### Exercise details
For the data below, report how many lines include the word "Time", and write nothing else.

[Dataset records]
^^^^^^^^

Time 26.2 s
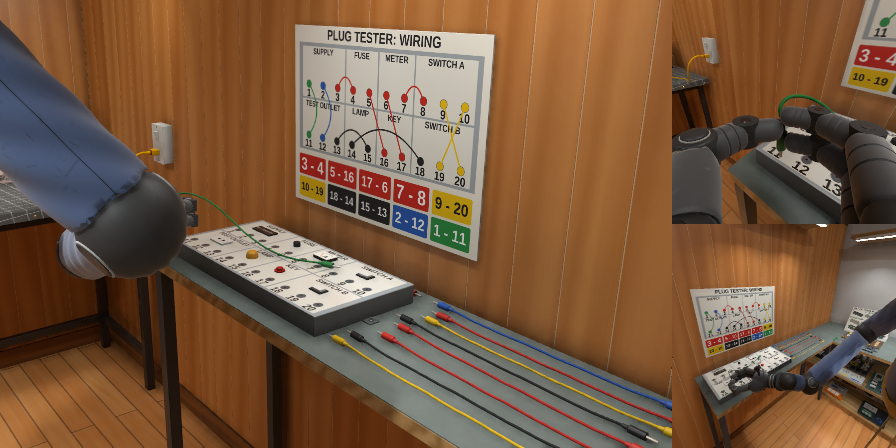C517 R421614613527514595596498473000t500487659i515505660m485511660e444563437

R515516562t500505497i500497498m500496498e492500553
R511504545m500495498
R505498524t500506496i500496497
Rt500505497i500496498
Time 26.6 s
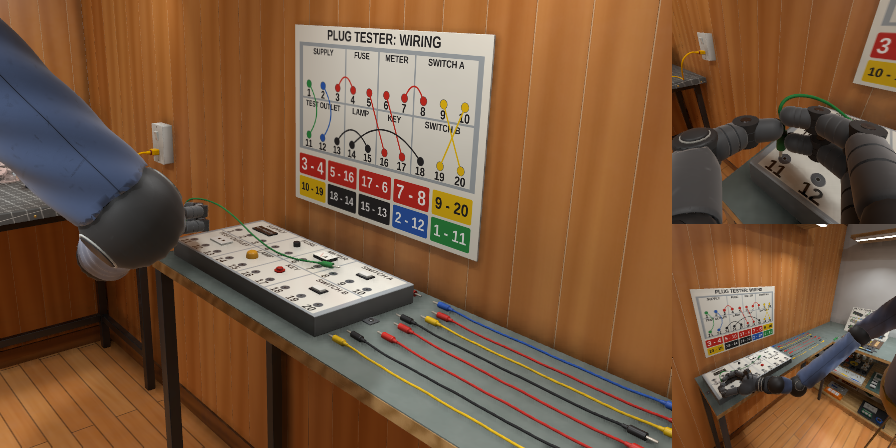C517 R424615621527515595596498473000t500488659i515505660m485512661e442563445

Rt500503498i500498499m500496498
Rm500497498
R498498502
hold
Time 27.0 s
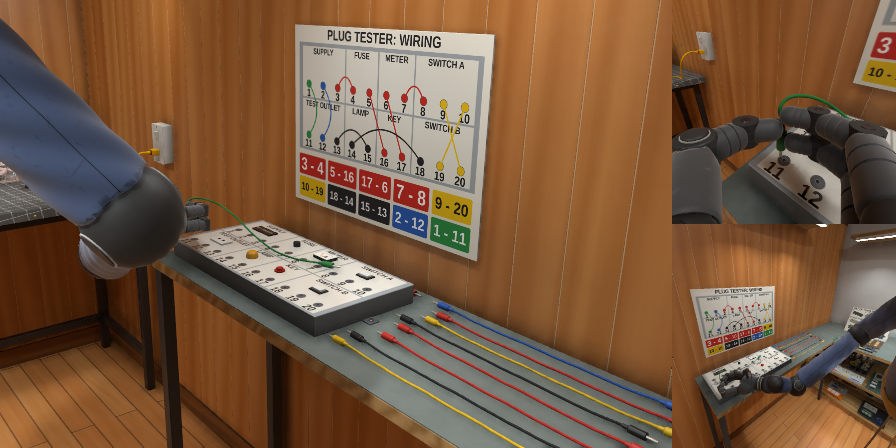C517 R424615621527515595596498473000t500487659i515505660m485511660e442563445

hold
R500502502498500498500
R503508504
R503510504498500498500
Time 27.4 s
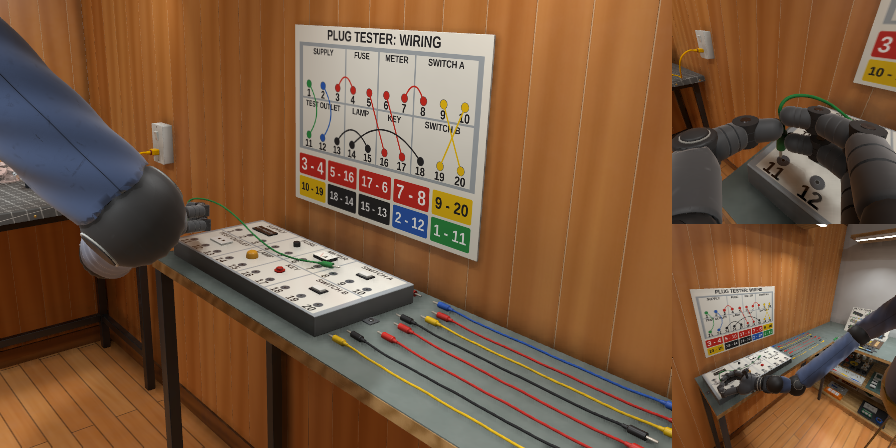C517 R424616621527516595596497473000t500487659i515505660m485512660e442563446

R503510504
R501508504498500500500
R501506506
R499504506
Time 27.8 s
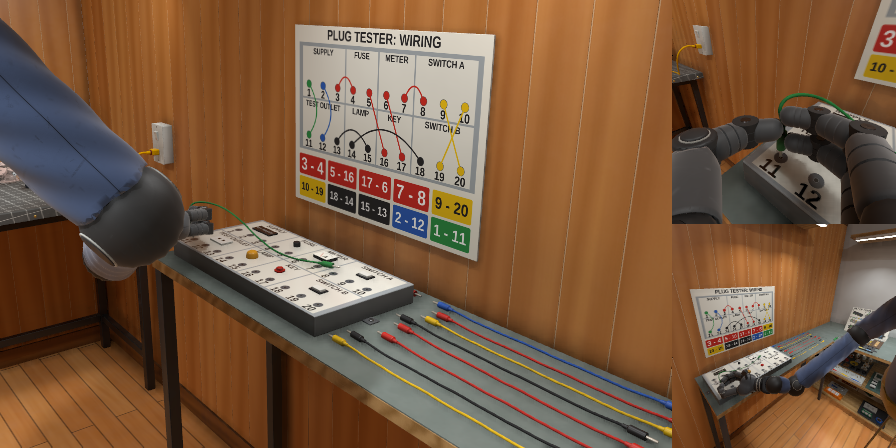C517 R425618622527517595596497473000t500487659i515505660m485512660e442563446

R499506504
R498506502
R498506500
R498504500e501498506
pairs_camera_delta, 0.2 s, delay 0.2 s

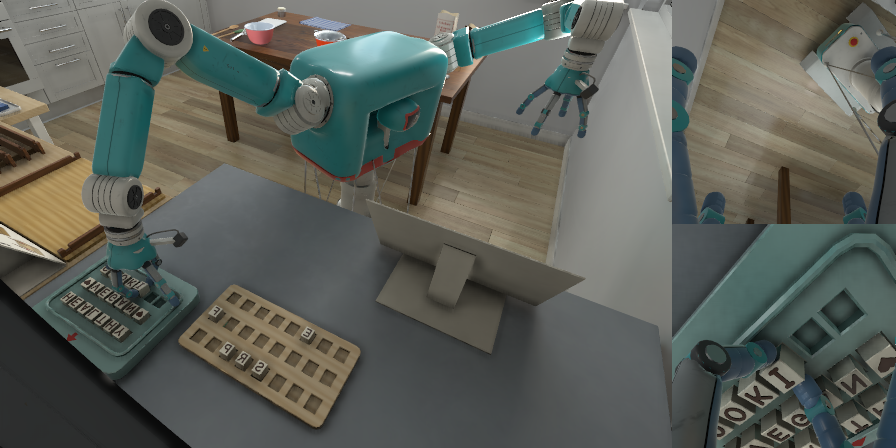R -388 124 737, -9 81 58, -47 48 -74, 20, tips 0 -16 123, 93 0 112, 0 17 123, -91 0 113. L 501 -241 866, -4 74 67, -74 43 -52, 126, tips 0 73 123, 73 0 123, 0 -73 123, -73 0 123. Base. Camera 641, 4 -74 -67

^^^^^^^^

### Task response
5